There has not been any contact from the (Obama) administration, Fisher said Tuesday in an email. This is typical speculation that comes up every time these positions are open, and there is never any knowledgeable basis to the speculation.
A former Lugar aide said the CIA post seemed a more likely fit for the Hoosier senator.
Remember, Mark Helmke wrote in an email, he started as a Navy intelligence briefer and long served on the Senate Intelligence Committee.
Michael Morrell, the deputy director of the CIA, is believed to have the inside track on the CIA job.
Helmke, who teaches communications at Trine University, said Lugar, on several occasions let it be known in the 1990s that he would not be President Bill Clinton’s secretary of state if he were asked.

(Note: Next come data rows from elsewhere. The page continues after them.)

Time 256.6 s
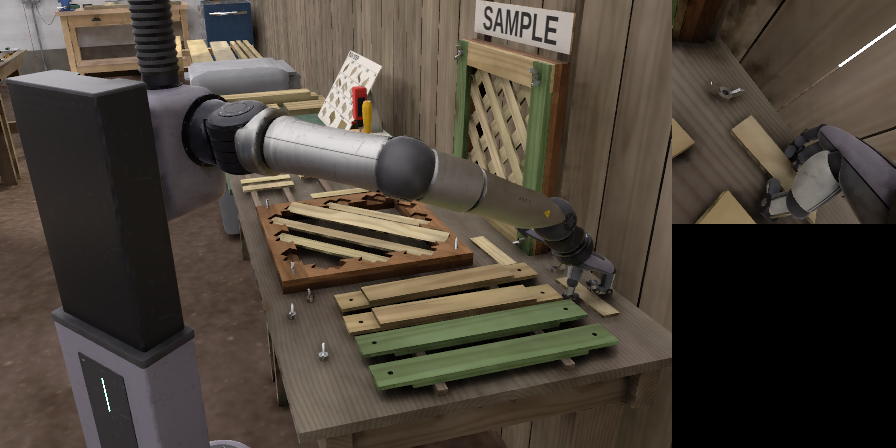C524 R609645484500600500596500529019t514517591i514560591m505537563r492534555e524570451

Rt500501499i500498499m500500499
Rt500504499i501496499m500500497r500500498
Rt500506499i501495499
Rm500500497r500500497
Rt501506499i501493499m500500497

No offer was directly made because Lugar sent the signal he was not interested, Helmke said. I presume he is still not interested, and made sure the Obama administration knows that.
The smart money is on either Susan Rice, the ambassador to the United Nations, or Sen. John Kerry, D-Mass., to replace Hillary Rodham Clinton. But Lugar’s name has been thrown around, too, in part because Obama considered Lugar a foreign policy mentor when both were in the Senate.

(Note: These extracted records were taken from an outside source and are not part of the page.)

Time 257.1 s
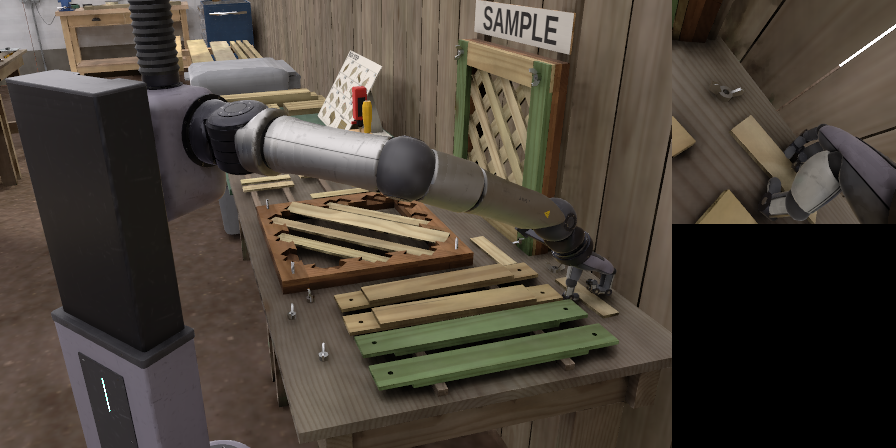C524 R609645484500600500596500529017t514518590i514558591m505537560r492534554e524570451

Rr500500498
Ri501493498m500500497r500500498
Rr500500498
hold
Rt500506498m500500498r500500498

Mark Daniels wrote Tuesday on the Moderate Voice website that the selection of Lugar as secretary of state would move beyond symbolism to substance while underscoring (Obama’s) commitment to foreign policy realism.
Daniels described Lugar, 80, as an old pro on the international scene. He wrote that Lugar’s age would not be a problem because the six-term senator is an avid runner.
Therese Postel of the Century Foundation has listed Lugar among the sleeper picks to succeed Hillary Rodham Clinton.
His nomination would be a remarkable reach across the aisle and a tangible effort by President Obama to heal divisions between the two parties, Postel wrote Friday.
Talk about Lugar as a prospective secretary of state pick started shortly after he lost the May 8 Republican primary election to state Treasurer Richard Mourdock, who was defeated in the Nov. 6 general election by Rep. Joe Donnelly, D-2nd.
In May, the American Spectator’s Wlady Pleszcyznski noted that, as far back as 1994, New York Times columnist William Safire had called Lugar somebody’s next Secretary of State.
Meanwhile, Evan Bayh, a former Indiana governor and U.S. senator, said Tuesday he is not seeking an appointment in the second Obama administration.
I’m not looking for a job or anything like that here today, Bayh said on C-SPAN’s Washington Journal in response to a question. Look, I would be happy to serve my country or talk about it seriously if any president called me.
Bayh said he was flattered to be considered (for) vice president by Obama before his election in 2008.